The MI5 head said intelligence about cyber threats had been shared with 37 countries and that in May a sophisticated threat against aerospace had been disrupted.
McCallum also pointed to a series of examples linked to China. These included a British aviation expert who had received an approach online and had been offered an attractive employment opportunity. He travelled to China twice to be “wined and dined” before being asked for technical information on military aircraft by a company which was actually a front for Chinese intelligence officers.
“That’s where we stepped in,” said McCallum. He also said one engineering firm had been approached by a Chinese company which led to its technology being taken before the deal was then called off, forcing the company, Smith’s Harlow, to go into administration in 2020.
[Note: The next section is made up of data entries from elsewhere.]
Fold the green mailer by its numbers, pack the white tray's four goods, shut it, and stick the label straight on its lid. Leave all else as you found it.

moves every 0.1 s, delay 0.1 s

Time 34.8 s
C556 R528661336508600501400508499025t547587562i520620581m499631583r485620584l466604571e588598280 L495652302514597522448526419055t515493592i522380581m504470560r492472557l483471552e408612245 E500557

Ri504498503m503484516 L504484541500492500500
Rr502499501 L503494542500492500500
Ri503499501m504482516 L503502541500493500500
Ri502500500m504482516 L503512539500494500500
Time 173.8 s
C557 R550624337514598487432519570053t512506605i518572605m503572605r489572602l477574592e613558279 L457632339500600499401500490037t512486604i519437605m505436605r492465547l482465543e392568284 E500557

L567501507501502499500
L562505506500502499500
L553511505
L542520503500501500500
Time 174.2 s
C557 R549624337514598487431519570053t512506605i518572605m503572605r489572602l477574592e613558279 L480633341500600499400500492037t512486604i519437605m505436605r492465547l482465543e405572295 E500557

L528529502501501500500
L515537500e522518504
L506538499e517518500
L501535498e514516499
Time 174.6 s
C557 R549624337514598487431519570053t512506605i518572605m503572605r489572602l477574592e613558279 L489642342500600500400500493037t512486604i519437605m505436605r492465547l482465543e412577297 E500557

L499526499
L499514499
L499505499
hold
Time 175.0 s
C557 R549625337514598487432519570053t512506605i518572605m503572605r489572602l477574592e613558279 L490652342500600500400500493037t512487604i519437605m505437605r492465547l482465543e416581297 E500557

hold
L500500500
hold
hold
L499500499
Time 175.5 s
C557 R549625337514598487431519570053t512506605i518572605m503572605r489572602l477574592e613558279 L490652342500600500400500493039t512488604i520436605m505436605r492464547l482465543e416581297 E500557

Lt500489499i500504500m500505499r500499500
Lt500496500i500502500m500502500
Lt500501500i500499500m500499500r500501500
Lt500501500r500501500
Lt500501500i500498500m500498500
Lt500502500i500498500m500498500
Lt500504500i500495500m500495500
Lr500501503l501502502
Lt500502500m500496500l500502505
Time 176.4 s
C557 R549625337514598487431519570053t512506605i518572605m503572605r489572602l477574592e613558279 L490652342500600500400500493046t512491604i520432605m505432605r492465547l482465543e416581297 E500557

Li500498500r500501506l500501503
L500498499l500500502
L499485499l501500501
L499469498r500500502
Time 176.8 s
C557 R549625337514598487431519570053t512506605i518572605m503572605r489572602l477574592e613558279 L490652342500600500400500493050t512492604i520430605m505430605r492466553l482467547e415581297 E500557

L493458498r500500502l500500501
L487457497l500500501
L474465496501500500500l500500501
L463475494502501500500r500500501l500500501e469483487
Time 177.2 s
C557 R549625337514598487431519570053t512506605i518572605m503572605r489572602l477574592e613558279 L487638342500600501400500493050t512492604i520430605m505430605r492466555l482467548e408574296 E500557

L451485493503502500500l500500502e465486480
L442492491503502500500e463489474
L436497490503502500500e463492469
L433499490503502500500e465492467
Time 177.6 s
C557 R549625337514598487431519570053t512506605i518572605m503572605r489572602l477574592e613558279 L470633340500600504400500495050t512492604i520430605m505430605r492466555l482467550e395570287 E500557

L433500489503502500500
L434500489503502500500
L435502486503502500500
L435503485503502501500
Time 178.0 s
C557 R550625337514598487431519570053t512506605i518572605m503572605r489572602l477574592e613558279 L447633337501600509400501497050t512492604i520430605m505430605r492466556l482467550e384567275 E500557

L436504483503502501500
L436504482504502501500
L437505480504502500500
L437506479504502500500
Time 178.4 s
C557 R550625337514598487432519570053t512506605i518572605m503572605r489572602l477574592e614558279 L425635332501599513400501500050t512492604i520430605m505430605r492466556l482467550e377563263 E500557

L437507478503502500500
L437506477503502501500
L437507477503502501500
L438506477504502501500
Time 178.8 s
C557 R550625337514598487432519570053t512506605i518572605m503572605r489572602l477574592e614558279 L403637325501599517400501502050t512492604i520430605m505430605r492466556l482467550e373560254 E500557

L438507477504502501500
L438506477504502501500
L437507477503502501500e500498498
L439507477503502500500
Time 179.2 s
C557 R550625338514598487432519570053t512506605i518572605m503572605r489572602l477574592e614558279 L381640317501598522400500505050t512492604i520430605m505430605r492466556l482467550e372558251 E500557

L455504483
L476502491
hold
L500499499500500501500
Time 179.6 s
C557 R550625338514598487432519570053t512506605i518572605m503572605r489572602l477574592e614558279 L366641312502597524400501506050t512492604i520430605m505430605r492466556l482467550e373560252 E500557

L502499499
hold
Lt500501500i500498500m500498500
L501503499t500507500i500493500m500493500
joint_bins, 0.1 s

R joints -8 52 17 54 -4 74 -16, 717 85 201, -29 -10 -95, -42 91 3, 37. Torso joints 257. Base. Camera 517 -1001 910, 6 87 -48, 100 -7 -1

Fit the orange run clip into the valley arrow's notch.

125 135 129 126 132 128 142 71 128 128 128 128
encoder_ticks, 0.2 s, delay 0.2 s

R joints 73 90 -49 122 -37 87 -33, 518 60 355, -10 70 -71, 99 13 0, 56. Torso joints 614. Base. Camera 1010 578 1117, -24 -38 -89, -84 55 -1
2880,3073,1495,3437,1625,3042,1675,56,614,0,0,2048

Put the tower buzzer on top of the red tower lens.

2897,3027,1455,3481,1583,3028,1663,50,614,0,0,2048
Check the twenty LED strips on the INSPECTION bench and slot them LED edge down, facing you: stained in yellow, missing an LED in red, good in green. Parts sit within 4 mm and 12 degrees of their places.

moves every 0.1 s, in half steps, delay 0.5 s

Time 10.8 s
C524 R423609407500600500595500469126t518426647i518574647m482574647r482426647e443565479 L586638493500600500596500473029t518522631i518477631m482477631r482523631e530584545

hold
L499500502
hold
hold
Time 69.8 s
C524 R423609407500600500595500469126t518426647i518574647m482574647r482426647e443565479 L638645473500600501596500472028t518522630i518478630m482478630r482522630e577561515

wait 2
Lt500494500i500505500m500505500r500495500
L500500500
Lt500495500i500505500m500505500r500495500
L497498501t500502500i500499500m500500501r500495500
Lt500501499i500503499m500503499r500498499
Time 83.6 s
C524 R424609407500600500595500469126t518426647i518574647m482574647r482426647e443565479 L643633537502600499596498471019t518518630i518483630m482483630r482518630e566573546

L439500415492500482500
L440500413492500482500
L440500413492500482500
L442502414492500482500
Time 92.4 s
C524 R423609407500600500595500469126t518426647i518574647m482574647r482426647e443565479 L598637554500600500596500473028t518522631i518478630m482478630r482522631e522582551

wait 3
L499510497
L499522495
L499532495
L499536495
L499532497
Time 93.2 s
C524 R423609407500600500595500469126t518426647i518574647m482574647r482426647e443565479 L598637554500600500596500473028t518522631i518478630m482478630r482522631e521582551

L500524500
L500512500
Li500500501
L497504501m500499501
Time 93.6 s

And he pointed to the interference alert issued by Parliament in January about the activities of Christine Lee. He said these types of operations aimed to amplify pro-Chinese communist party voices and silence those that questioned its authority. “It needs to be challenged,” the MI5 head said.
In the US, the FBI director said the Chinese government had directly interfered in a congressional election in New York this spring because they did not want a candidate who was a critic and former protester at Tiananmen Square to be elected.
They had done so, he said, by hiring a private investigator to dig up derogatory information. When they could not find anything, he said there had been an effort to manufacture a controversy using a sex worker before even suggesting staging a car accident.